In power electronics, the ability to precisely control voltage and current efficiently is paramount. Since the days of linear regulation are largely behind us due to efficiency concerns, nearly all modern power converters and inverters rely on **Pulse Width Modulation (PWM)**. PWM is the foundational technique that allows a simple ON/OFF switch (like a MOSFET or IGBT) to deliver a regulated amount of average power to a load.
The Core Principle of PWM
At its heart, PWM is a digital technique used to generate an analog result. It involves varying the duration, or **width**, of a voltage pulse while keeping the pulse's frequency constant. The amount of power delivered is directly proportional to the **Duty Cycle ($D$)**, which is defined as the ratio of the pulse ON time ($T_{ON}$) to the total period ($T_{P}$):
$$D = \frac{T_{ON}}{T_{P}}$$
By changing the duty cycle, the average value of the output voltage is controlled. For instance, a 50% duty cycle results in an average output voltage of $V_{in}/2$. The magic happens because inductors and capacitors in the power converter act as low-pass filters, smoothing this train of pulses into a stable DC or AC waveform.
Common PWM Techniques in Power Electronics
While the core principle remains simple, its application varies widely depending on the type of converter and the desired output waveform quality.
1. Carrier-Based PWM (CB-PWM)
This is the most common technique for voltage-source inverters (VSI). It generates the switching signals by comparing a low-frequency **Modulating Wave** (e.g., a sinusoidal waveform for AC generation) with a high-frequency **Carrier Wave** (typically a triangle or sawtooth wave).
- **Single-Phase:** Simple comparison used for basic DC-AC conversion.
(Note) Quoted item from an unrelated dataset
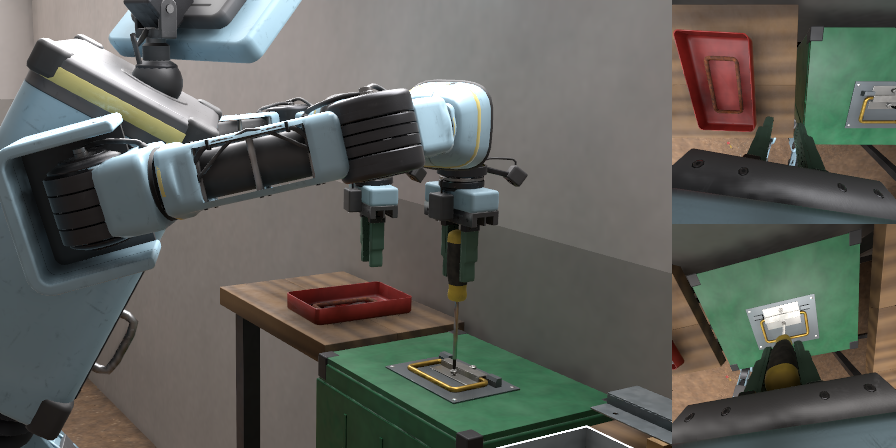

- **Three-Phase (Sinusoidal PWM):** Requires three modulating waves (120 degrees phase shift) to control the three legs of the inverter bridge.
2. Space Vector Modulation (SVM)
Space Vector Modulation is generally considered superior to traditional Sinusoidal PWM for three-phase inverters. Instead of focusing on each phase voltage individually, SVM treats the three-phase voltages as a single rotating **Voltage Space Vector**. It utilizes the eight possible switching states of a three-phase bridge to synthesize the required voltage vector over a sampling period.
"SVM provides a higher DC bus utilization (around 15% more voltage) and generates lower harmonic distortion compared to standard Sinusoidal PWM, making it preferred in high-performance motor drives and grid-tied systems."
PWM in Bidirectional Converters
For the **Bidirectional DC-DC Converter** discussed in the previous post, PWM controls the magnitude of the power flow. In a Dual Active Bridge (DAB) converter, a variation called **Phase-Shift PWM** is used. Here, the duty cycle is typically fixed at 50% to maximize voltage utilization, and the power flow direction and magnitude are instead controlled by the **phase shift** between the square wave voltages applied to the two sides of the high-frequency transformer. This technique is key to achieving the soft-switching (ZVS) necessary for high efficiency.